Other things are breadcackes.

http://www.itchefs-gvci.com/index.php?option=com_content&view=article&id=258&Itemid=655
Thanks Mike. It’s a low carb you tube clip - garland panettone and link as below


 
Panettone is Italian....but I'm pretty sure that the video is Portuguese!
Thanks. I know a Portuguese person. I’ll ask them! Presume you can speak Italian and it’s definitely not in it?
 
It's not speaking Italia, and it's definitvely not making a panettone, but a breadcake.
I've succesfully made a breadcacke with almond and hazelnut flour, raisins, butter and eggs but it's different.

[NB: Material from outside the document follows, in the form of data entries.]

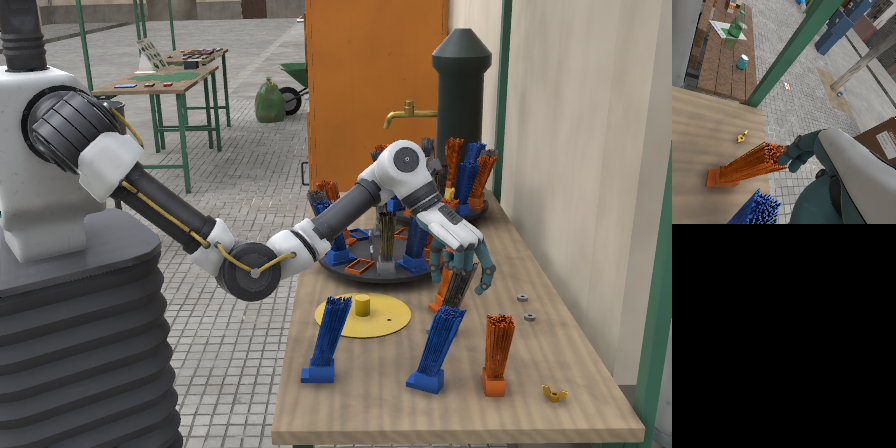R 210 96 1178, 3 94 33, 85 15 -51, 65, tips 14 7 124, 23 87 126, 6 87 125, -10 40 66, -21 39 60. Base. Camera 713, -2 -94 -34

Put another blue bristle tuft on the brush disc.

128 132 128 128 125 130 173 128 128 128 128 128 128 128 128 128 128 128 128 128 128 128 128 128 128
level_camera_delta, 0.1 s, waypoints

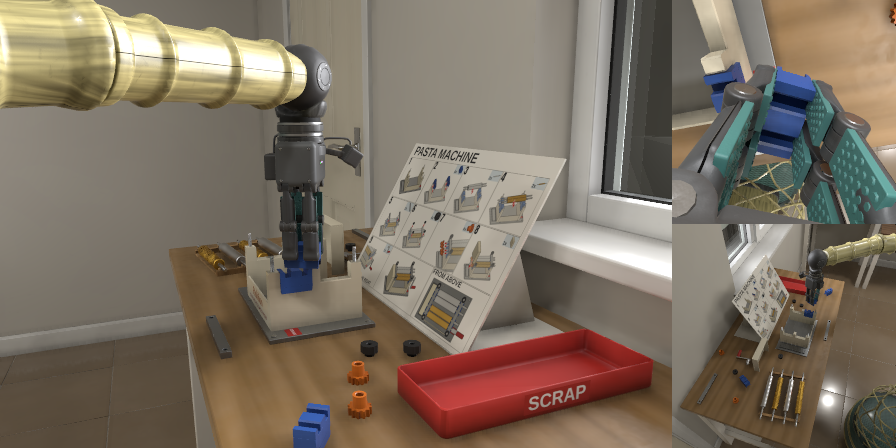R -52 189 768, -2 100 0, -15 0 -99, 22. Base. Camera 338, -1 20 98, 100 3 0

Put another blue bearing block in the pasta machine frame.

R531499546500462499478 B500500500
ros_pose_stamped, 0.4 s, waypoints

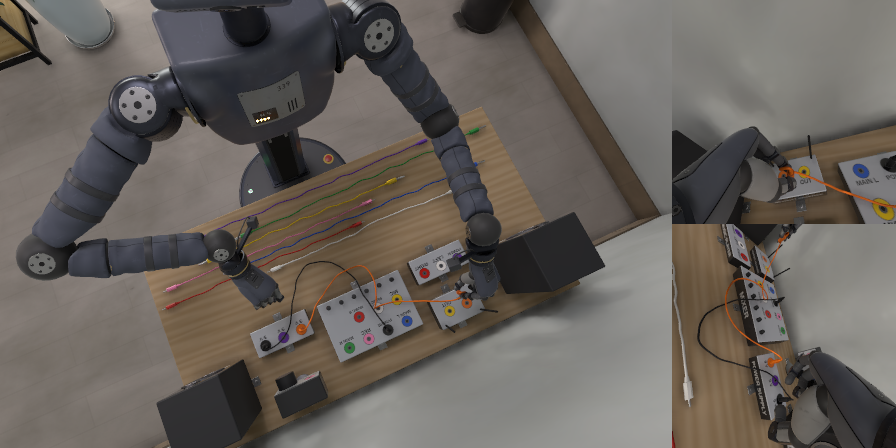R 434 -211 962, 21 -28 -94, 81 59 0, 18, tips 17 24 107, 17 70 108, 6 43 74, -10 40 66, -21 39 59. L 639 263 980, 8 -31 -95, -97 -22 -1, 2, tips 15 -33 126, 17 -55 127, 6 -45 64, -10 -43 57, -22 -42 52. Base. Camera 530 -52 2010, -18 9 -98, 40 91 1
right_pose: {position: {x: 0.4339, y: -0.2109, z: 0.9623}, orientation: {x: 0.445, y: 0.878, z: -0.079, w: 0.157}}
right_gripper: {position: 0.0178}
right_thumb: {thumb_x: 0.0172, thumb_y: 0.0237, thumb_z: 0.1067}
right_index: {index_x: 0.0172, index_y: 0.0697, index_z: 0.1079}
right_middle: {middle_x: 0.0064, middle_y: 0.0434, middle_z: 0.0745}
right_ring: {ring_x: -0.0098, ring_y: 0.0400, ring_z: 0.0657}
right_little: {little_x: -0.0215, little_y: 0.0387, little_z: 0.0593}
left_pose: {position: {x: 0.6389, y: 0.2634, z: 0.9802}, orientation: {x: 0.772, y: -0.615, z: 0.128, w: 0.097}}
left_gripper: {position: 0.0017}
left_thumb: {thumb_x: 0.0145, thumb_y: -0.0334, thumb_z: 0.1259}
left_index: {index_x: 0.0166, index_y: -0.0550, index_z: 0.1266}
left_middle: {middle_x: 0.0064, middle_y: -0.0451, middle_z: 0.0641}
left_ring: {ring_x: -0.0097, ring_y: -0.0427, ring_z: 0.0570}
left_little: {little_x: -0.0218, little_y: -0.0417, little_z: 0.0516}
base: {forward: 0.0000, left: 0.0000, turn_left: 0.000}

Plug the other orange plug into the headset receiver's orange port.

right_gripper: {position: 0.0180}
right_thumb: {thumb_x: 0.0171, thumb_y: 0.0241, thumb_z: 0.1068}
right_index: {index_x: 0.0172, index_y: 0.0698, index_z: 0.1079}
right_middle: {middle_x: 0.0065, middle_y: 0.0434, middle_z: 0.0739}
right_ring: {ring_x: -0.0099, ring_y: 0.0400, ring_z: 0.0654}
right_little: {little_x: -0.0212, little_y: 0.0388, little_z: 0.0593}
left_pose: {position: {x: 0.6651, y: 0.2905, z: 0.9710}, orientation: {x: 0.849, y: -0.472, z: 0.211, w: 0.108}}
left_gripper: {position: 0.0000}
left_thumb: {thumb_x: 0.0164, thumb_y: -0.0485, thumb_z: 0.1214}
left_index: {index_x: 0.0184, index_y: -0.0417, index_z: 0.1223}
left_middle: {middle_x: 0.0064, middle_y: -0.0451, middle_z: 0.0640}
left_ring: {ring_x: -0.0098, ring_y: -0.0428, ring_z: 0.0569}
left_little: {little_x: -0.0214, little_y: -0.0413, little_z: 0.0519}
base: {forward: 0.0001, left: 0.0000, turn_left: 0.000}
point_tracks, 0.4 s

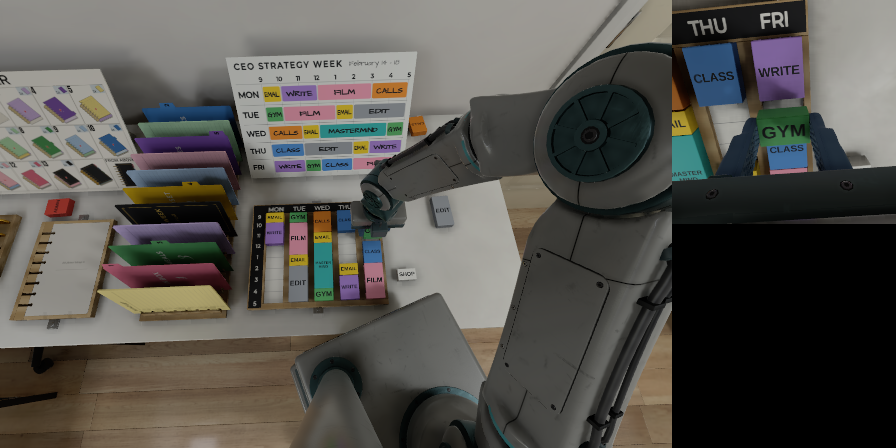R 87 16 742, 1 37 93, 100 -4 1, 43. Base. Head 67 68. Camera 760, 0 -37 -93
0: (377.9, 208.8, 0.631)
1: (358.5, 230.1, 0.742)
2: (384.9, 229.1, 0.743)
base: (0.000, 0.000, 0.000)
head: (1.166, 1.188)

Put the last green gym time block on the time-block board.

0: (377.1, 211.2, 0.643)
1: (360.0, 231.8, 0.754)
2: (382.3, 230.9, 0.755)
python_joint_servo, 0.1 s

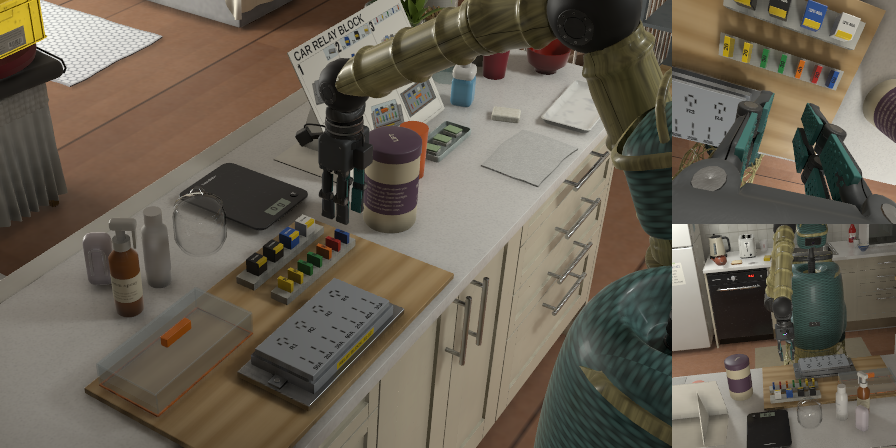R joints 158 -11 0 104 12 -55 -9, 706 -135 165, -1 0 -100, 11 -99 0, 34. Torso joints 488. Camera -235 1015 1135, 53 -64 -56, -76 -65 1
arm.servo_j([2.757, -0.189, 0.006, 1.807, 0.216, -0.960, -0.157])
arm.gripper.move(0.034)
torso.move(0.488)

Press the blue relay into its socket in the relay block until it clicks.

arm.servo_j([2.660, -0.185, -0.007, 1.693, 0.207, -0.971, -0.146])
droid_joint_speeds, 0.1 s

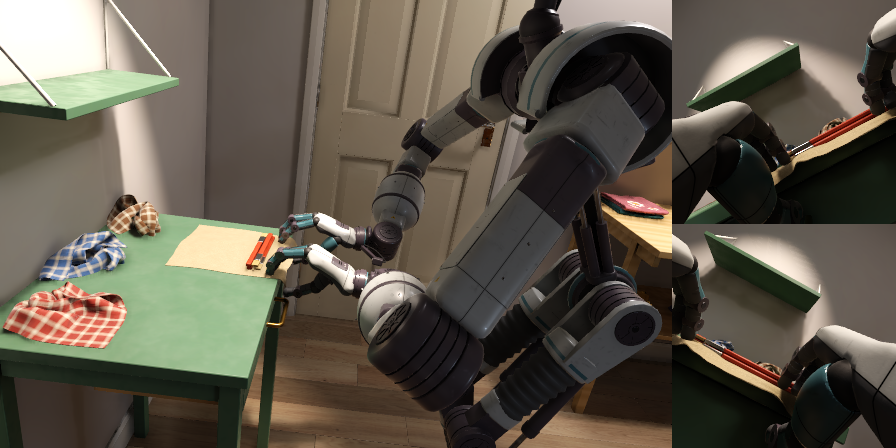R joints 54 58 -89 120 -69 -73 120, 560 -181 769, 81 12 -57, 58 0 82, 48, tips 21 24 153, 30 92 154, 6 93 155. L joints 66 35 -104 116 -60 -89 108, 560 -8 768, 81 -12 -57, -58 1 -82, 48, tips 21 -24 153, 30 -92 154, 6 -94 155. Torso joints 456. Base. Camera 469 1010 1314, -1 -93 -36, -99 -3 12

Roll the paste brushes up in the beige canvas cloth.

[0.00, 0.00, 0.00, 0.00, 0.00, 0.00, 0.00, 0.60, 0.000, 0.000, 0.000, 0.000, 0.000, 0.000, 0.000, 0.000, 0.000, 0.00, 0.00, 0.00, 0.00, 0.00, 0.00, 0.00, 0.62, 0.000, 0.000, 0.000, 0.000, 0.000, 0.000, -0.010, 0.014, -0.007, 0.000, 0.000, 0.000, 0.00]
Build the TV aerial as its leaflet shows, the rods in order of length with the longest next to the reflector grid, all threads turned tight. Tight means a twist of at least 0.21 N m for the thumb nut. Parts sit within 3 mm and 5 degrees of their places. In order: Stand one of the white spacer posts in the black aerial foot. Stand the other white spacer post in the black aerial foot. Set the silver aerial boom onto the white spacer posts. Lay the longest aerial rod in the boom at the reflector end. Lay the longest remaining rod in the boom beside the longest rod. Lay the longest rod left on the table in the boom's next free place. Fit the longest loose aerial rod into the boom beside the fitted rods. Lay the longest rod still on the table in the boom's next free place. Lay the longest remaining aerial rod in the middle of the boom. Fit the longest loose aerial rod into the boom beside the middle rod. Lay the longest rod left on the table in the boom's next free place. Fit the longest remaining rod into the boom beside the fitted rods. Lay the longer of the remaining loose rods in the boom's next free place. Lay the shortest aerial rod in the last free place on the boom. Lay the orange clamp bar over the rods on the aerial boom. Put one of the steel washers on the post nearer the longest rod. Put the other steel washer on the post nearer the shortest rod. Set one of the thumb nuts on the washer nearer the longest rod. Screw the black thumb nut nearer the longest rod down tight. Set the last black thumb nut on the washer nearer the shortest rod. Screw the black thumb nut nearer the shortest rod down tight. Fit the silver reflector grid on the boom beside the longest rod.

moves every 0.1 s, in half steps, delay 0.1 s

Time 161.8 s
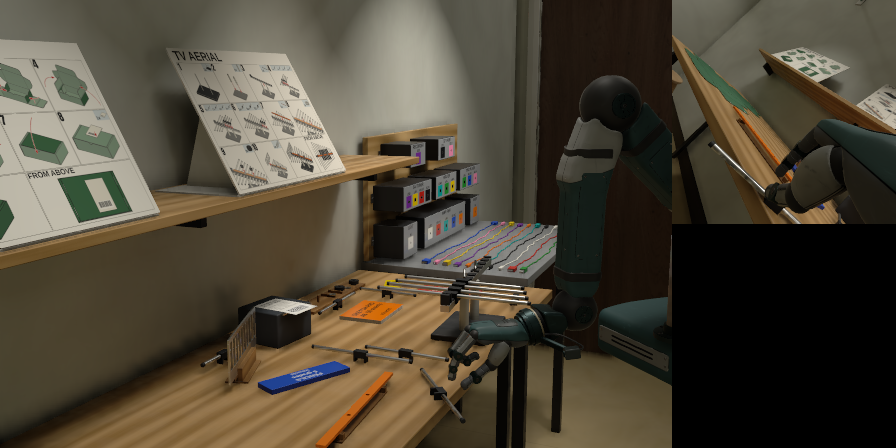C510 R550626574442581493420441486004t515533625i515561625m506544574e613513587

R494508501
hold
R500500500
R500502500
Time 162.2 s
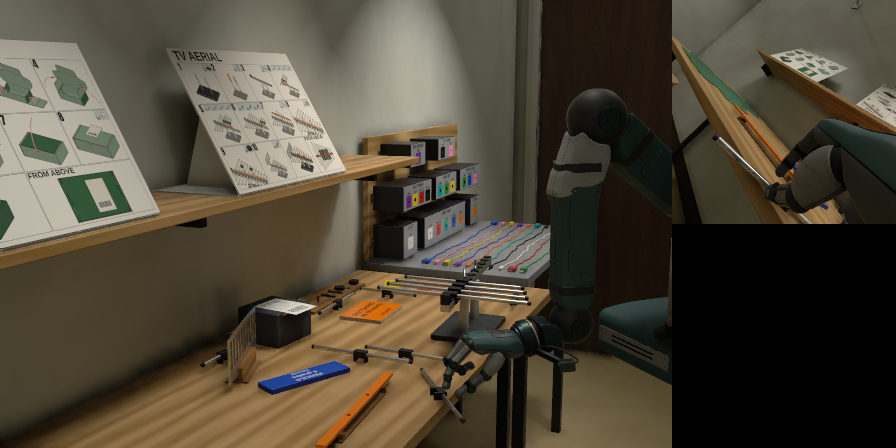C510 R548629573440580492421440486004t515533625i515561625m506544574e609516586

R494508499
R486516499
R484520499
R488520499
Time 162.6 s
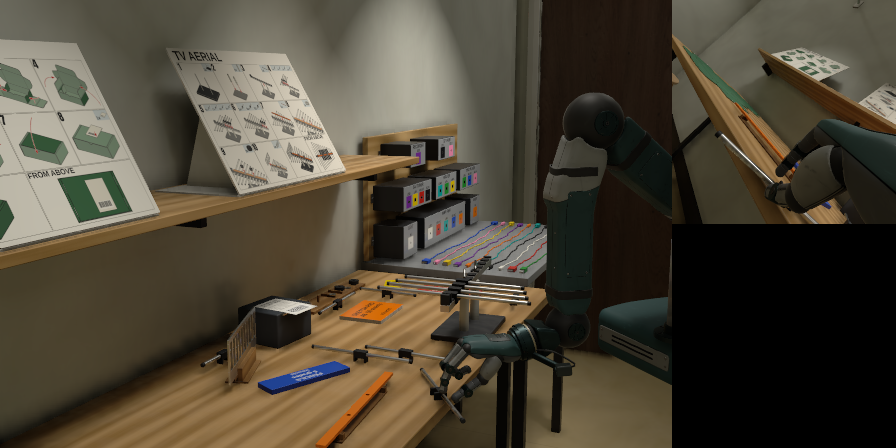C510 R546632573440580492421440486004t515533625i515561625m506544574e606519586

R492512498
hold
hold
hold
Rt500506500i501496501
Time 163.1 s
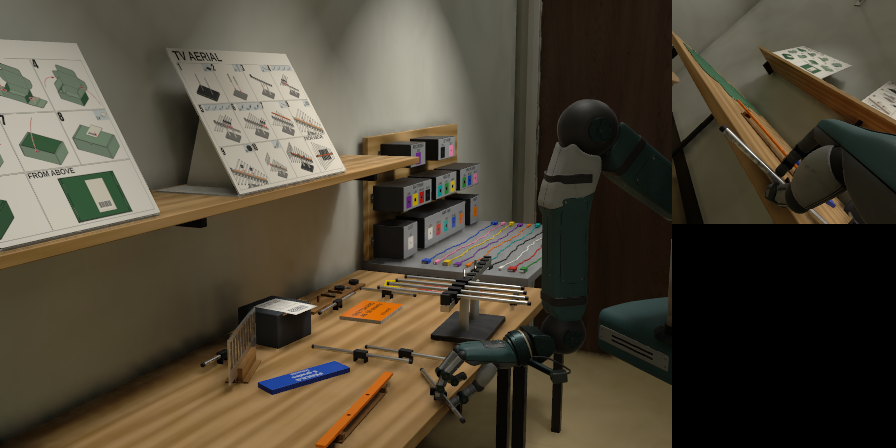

This is the real McCoy of panettone. The most overlooked thing is that you have to use beer yeast and wait two days to make the raise.
Normally I buy it from a baker, because make it correctly at home it's not easy, You have to get a spongy texture and a soft inside without burning too much the surface.
 
It's not speaking Italia, and it's definitvely not making a panettone, but a breadcake.
I've succesfully made a breadcacke with almond and hazelnut flour, raisins, butter and eggs but it's different.
This is the real McCoy of panettone. The most overlooked thing is that you have to use beer yeast and wait two days to make the raise.
Normally I buy it from a baker, because make it correctly at home it's not easy, You have to get a spongy texture and a soft inside without burning too much the surface.
Oh sounds good! I just want to make something that is low carb so if I’ll take a look at this clip. Do you by any chance have the bread cake recipe please? Thank you
 
@Sally W: sorry, I haven't because was a thing made with things me and my mom found in the kitchen.
Basically I have made a mix with almond flour, ground hazelnuts and whole wheat flour, then I added some beer yeast, and mixed with butter eggs and milk - finally I added the raisins. Put to raise overnight and made some loafs. Put in the elecric oven at 240 C.
Quantities were guessed
 
Thanks. I’m trying to get a translation from some Portuguese people I know anyway. I did make a ricotta cake the other week which had just eggs, ricotta and ground almonds in which sounds similar. So I could try tweak ing that with some citrus zest and maybe the smallest amount of raisins (shock horror!)